Jacquelyn here. I’m the voice behind Fitsouffle, a blog devoted to fitness and overall healthy living. I am a full-time Pilates teacher, personal trainer, and group exercise instructor. I love exercise and have found – through many years of trying and teaching all different forms – that by incorporating Pilates into my life, I have been healthier, less injured, balanced, and in good posture.
I am so excited to be here sharing with you all today! I have put together a short set of Pilates core exercises for you to incorporate into your daily/weekly routines. This routine will challenge your core muscles, your strength, endurance, and a little bit of flexibility. I hope you enjoy the routine. Thanks to Hillary for letting me take over today!
Teaser // Start in a supine position. Begin by circling your arms down and around towards your sides as you curl your head, neck and shoulders up and lifting your feet to hover. Pause, take a breath! This is the most challenging part of the exercise, pausing here will challenge you to use your core rather than momentum to lift to the top. Continue to lift your upper and lower body evenly, finding your Teaser. Reverse the exercise, lowering back down to the hover and then to the mat finding your head and feet touching down at the same time. Complete 1-2 sets of 8.
Walking Plank // Begin in a forearm plank position with your legs hip width distance apart. Keeping your hips as stable and square to the mat as possible by engaging your obliques, place your right hand under your right shoulder and press up to your left hand placing it under your left shoulder. Lower down starting on the right and then the left. Repeat starting on the other side. Repeat 8x on each side.

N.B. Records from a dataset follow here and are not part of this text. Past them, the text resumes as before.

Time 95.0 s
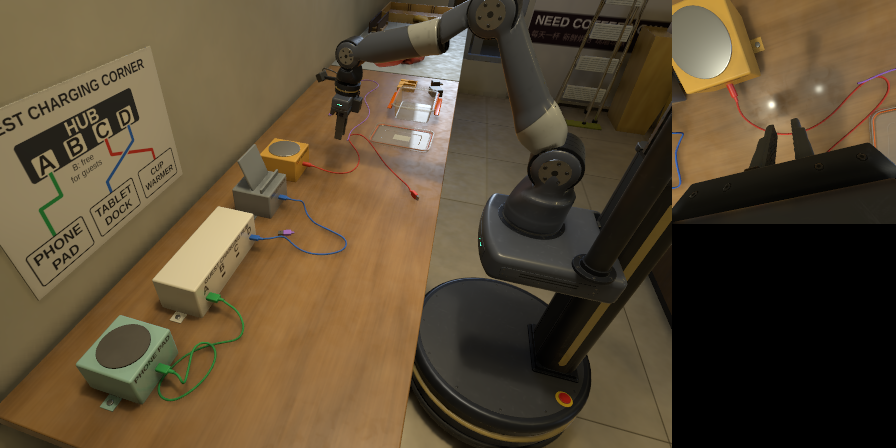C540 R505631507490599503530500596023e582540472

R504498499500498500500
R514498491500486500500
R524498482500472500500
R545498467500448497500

Advanced Oblique Curls // Lying supine, raise both legs to a 90 degree angle or as straight to the ceiling as you can (this can also be performed with the knees bent to tabletop). Reach your arms straight up over your chest, keeping your shoulders down away from your ears and curl your head, neck, and shoulders off of the mat. Begin by lowering your left leg to hover over the ground while keeping your right leg reaching to the ceiling. Rotate your torso towards your right leg (the leg reaching up) taking your arms to the outside. Curl up a little higher. Inhale and lower a little and exhale to curl back up. Repeat 10x on each side.
Side Plank + Rotation // Begin in a side plank position on your forearm with your elbow directly underneath your shoulder, feet can be stacked or staggered. Rotate your torso reaching your top arm through. Return to a side plank position and repeat. Complete 1-3 sets of 10 and repeat on the other side.